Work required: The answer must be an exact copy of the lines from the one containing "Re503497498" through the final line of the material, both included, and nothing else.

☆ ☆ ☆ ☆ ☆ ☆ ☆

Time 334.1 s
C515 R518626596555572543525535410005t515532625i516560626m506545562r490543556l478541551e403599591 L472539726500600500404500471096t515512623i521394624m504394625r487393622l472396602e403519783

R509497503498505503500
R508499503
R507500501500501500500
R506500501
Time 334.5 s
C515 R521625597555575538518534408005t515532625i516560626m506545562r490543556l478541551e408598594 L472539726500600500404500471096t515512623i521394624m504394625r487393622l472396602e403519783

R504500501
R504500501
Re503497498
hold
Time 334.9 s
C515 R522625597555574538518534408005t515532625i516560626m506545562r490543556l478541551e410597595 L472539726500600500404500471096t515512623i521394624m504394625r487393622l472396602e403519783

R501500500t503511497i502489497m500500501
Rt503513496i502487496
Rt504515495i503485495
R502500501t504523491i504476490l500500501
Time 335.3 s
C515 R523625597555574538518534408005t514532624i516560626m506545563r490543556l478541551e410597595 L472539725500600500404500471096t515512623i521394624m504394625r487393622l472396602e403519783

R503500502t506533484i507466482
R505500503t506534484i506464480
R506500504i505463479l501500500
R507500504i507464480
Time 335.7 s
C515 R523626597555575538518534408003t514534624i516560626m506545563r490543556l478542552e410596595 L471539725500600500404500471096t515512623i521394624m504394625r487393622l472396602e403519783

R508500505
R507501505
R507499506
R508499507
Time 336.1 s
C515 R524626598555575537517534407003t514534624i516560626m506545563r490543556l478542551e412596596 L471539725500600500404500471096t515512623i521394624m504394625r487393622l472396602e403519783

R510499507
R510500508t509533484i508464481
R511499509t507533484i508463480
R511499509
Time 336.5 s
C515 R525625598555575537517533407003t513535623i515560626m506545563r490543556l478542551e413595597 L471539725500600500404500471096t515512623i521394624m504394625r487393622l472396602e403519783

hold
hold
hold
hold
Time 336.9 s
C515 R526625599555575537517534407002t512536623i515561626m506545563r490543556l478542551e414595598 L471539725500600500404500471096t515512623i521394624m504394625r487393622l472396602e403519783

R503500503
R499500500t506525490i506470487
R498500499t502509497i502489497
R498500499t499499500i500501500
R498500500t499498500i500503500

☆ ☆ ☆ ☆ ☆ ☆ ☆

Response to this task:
Re503497498
hold
Time 334.9 s
C515 R522625597555574538518534408005t515532625i516560626m506545562r490543556l478541551e410597595 L472539726500600500404500471096t515512623i521394624m504394625r487393622l472396602e403519783

R501500500t503511497i502489497m500500501
Rt503513496i502487496
Rt504515495i503485495
R502500501t504523491i504476490l500500501
Time 335.3 s
C515 R523625597555574538518534408005t514532624i516560626m506545563r490543556l478541551e410597595 L472539725500600500404500471096t515512623i521394624m504394625r487393622l472396602e403519783

R503500502t506533484i507466482
R505500503t506534484i506464480
R506500504i505463479l501500500
R507500504i507464480
Time 335.7 s
C515 R523626597555575538518534408003t514534624i516560626m506545563r490543556l478542552e410596595 L471539725500600500404500471096t515512623i521394624m504394625r487393622l472396602e403519783

R508500505
R507501505
R507499506
R508499507
Time 336.1 s
C515 R524626598555575537517534407003t514534624i516560626m506545563r490543556l478542551e412596596 L471539725500600500404500471096t515512623i521394624m504394625r487393622l472396602e403519783

R510499507
R510500508t509533484i508464481
R511499509t507533484i508463480
R511499509
Time 336.5 s
C515 R525625598555575537517533407003t513535623i515560626m506545563r490543556l478542551e413595597 L471539725500600500404500471096t515512623i521394624m504394625r487393622l472396602e403519783

hold
hold
hold
hold
Time 336.9 s
C515 R526625599555575537517534407002t512536623i515561626m506545563r490543556l478542551e414595598 L471539725500600500404500471096t515512623i521394624m504394625r487393622l472396602e403519783

R503500503
R499500500t506525490i506470487
R498500499t502509497i502489497
R498500499t499499500i500501500
R498500500t499498500i500503500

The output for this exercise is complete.